Which is to award big-ass contracts to private companies to do things. Any prize for these ideas don't come close to paying for the costs to accomplish them.

There we go.

Corporations don't want to pay taxes? Go to space!

Corporations who don't want government oversite? Go to space!

Claim a rock as your own! Endless profit, no pesky "legacy" laws!

"Company" mining towns (where one has to buy everything, including their air...)

Bio-engineered "space" employees... (just not quite human-enough to have any "human rights"...)

Well... yeah, I guess we would open a whole new set of problems - yeah, scifi has also pointed towards that - just getting off the rock is not going to change human/corporate greed and behaviour...
posted by jkaczor at 3:30 PM on January 27, 2012 [1 favorite]


We need to solve our problems on earth.

Agreed.
posted by KokuRyu at 3:30 PM on January 27, 2012


You know, as Heinlein pointed out in The Moon is a Harsh Mistress, anyone with a moon base has the absolutely commanding position in a war. If you get annoyed with someone, lifting rocks out of the lunar gravity well is cheap, and they turn into insanely devastating weapons when dropped from 250,000 miles up. If big enough, they become the equivalent of nukes, but without the radiation -- the biggest conventional explosives imaginable. And it's just rocks, no high tech wizardry required, just enough industrial infrastructure to lift masses out of lunar gravity.

I'm not sure that any country can allow us to have a major presence on the Moon, unless they have one as well, and I suspect any war humans fight will become a struggle for control of the high ground. Hold the Moon, and you hold the Earth. Any human presence on the Moon will likely be the first target hit by warring nations below, and that presence will always be precarious and fragile, no matter how long we're up there.
posted by Malor at 3:31 PM on January 27, 2012 [4 favorites]


As long as he's the first permanent resident, i'm all for it!
posted by The 10th Regiment of Foot at 3:32 PM on January 27, 2012 [3 favorites]


Heinlen's The Moon is a Harsh Mistress offers one possible reason: fallout-free weapons of mass destruction.
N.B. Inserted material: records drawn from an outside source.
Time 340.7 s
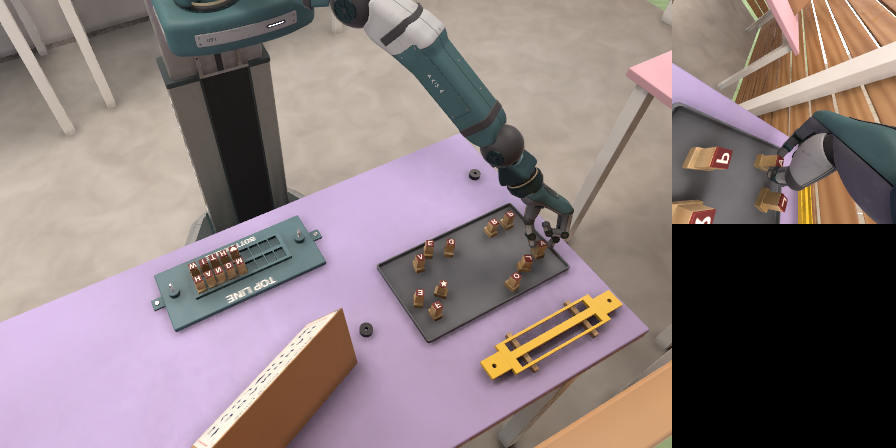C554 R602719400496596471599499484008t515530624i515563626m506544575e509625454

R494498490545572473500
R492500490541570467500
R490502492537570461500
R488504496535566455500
If I've got my numbers right, a 10 metric ton rock dropped from the moon into earth's gravity well would produce a 0.1 kt explosion on impact. Rock is cheap, linear accelerators are reusable.
posted by justsomebodythatyouusedtoknow at 3:32 PM on January 27, 2012


Newt has in the past suggested that the moon base be made the 51st state (which, uh, would require that it have a population of ~550,000 people....)
Could you please explain why it would require that?

My guess is that you're referring to the approximate population of the state that currently has the lowest population (Wyoming). But I am not aware of anything that would "require" that new states must have populations at least that large. Is there such a requirement that I'm unaware of?

The closest thing I know of says is a clause in the Constitution that the ratio of representatives to citizens must not exceed one to 30,000, together with the fact that each state must have at least one representative.
posted by Flunkie at 3:32 PM on January 27, 2012 [1 favorite]




Heh - that's what I meant by maglev - linear accelerator - that is still "possible" at an equatorial location.
posted by jkaczor at 3:33 PM on January 27, 2012


jkaczor: did you see this post? Tim Murphy (a physicist at UCSD) has some pretty convincing explanations of why space colonization and space mining are unlikely.

Why not space?

Stranded resources.
posted by russilwvong at 3:34 PM on January 27, 2012 [3 favorites]


Neil DeGrasse Tyson breaks it down for you

Yes it can be done, no not the way Gingrich says it can be, we should keep trying because that's how we make scientists.
posted by lumpenprole at 3:36 PM on January 27, 2012 [3 favorites]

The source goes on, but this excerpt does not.